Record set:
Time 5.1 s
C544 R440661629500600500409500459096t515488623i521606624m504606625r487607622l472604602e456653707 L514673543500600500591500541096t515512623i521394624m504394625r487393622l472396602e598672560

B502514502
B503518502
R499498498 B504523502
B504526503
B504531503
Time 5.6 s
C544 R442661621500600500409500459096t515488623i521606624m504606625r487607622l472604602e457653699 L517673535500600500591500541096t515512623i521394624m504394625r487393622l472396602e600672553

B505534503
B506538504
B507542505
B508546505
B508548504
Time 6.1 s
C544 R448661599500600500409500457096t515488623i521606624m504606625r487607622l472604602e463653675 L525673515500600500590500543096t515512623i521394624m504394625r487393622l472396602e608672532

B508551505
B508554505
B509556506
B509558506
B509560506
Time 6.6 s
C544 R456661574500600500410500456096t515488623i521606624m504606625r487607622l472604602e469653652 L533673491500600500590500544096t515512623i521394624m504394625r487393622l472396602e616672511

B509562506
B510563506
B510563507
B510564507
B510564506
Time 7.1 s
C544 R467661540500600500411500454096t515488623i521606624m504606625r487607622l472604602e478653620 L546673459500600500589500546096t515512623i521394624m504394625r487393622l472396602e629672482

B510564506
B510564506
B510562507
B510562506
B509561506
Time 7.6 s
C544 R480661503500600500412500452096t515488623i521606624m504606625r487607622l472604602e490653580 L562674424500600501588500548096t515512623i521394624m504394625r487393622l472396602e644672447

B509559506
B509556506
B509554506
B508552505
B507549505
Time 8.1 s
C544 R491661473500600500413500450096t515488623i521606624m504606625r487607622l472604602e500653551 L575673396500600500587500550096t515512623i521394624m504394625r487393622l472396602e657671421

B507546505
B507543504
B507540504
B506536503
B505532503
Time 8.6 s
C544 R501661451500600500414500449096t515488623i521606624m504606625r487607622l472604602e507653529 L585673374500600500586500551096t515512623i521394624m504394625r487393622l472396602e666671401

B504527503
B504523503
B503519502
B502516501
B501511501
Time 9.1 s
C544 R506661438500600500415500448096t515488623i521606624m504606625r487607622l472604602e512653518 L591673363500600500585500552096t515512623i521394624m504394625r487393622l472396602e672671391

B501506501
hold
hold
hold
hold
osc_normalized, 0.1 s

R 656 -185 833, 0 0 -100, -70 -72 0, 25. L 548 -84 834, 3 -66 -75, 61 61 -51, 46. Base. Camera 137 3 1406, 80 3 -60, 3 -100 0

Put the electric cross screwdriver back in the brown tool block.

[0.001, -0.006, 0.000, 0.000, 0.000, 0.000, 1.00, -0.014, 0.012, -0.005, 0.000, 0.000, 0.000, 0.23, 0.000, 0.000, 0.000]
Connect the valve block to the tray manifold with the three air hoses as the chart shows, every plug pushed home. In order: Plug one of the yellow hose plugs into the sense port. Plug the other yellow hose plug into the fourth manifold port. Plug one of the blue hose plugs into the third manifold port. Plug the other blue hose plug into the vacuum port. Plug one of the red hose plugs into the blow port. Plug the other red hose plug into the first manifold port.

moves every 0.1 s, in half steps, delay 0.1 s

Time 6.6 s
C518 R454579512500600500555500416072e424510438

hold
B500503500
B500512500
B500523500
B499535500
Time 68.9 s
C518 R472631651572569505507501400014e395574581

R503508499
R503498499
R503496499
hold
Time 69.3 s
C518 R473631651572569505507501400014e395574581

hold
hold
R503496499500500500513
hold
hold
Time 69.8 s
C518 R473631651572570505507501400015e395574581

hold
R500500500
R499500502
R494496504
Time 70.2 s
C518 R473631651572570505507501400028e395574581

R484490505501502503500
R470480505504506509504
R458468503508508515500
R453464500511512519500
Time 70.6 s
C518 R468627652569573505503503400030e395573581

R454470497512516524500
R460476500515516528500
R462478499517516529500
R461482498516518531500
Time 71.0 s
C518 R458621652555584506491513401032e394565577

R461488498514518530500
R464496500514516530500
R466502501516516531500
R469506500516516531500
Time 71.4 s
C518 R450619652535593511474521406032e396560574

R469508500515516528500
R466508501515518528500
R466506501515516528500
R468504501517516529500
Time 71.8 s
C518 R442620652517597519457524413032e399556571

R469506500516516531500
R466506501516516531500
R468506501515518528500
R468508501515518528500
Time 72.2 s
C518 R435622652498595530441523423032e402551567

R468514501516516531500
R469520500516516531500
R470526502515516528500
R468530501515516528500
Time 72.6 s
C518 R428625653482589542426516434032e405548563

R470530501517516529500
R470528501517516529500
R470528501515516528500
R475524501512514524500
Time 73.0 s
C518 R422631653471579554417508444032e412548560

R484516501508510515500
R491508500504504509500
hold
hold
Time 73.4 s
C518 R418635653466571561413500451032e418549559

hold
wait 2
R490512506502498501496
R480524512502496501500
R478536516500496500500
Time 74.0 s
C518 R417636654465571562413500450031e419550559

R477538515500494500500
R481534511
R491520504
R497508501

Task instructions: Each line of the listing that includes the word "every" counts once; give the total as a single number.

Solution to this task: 2